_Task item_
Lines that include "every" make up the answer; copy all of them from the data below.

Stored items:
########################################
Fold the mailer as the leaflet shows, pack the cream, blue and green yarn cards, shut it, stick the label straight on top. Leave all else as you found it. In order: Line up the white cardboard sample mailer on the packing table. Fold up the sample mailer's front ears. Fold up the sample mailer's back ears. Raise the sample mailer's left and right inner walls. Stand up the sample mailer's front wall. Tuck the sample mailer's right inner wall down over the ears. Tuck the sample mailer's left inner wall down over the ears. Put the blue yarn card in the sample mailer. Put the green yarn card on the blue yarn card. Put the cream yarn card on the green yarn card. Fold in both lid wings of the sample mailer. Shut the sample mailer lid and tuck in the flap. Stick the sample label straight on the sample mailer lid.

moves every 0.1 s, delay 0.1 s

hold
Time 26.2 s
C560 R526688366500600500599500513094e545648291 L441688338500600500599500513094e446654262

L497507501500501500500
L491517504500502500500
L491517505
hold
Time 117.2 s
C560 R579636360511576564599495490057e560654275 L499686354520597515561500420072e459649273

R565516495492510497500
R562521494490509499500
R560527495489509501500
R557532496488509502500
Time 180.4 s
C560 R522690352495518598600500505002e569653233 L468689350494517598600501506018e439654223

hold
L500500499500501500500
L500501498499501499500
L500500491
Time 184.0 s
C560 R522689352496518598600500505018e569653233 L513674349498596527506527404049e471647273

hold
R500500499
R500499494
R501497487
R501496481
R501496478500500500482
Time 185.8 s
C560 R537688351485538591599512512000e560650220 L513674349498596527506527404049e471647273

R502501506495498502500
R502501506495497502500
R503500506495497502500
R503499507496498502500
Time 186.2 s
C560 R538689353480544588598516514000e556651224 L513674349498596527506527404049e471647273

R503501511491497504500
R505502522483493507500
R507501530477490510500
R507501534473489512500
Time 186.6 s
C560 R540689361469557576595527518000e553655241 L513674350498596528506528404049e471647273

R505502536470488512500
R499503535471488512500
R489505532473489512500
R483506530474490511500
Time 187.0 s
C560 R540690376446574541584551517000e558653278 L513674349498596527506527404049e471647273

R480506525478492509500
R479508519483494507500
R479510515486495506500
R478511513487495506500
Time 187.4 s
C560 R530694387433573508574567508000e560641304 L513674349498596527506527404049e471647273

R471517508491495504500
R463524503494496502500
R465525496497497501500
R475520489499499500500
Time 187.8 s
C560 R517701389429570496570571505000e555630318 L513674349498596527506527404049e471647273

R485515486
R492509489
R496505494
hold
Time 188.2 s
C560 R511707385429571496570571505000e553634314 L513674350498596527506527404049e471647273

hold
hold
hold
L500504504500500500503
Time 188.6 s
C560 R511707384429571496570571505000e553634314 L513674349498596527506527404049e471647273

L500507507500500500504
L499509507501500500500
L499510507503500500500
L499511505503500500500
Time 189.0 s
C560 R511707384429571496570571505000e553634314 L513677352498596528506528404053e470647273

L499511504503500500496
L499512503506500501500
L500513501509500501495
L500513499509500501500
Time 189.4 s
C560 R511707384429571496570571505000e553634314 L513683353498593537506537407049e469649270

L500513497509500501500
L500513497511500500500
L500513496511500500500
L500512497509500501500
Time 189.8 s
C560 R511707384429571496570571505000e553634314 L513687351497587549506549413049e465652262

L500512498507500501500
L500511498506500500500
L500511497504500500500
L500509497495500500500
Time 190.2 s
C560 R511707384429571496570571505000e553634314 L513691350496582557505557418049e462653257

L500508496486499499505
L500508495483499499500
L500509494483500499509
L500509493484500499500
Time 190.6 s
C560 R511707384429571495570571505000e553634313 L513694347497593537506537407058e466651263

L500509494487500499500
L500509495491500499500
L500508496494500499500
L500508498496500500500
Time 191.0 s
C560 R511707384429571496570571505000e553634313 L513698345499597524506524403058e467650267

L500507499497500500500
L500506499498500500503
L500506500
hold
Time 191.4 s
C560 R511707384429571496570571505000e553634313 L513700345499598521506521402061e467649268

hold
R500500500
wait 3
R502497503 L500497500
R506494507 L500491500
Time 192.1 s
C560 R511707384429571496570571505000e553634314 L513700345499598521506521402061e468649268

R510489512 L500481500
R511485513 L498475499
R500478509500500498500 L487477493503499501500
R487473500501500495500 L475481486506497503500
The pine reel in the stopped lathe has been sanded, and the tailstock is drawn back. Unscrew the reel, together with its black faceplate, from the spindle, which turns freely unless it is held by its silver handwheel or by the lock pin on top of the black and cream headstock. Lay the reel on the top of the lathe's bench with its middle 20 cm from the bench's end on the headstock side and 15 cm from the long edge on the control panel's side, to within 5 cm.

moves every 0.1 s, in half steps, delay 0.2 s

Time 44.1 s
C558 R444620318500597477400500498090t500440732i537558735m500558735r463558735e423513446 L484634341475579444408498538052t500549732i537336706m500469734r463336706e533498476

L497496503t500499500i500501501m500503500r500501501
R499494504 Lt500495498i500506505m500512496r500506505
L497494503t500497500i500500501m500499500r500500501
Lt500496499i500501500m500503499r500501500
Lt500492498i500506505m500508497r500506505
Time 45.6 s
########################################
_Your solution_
moves every 0.1 s, delay 0.1 s
moves every 0.1 s, in half steps, delay 0.2 s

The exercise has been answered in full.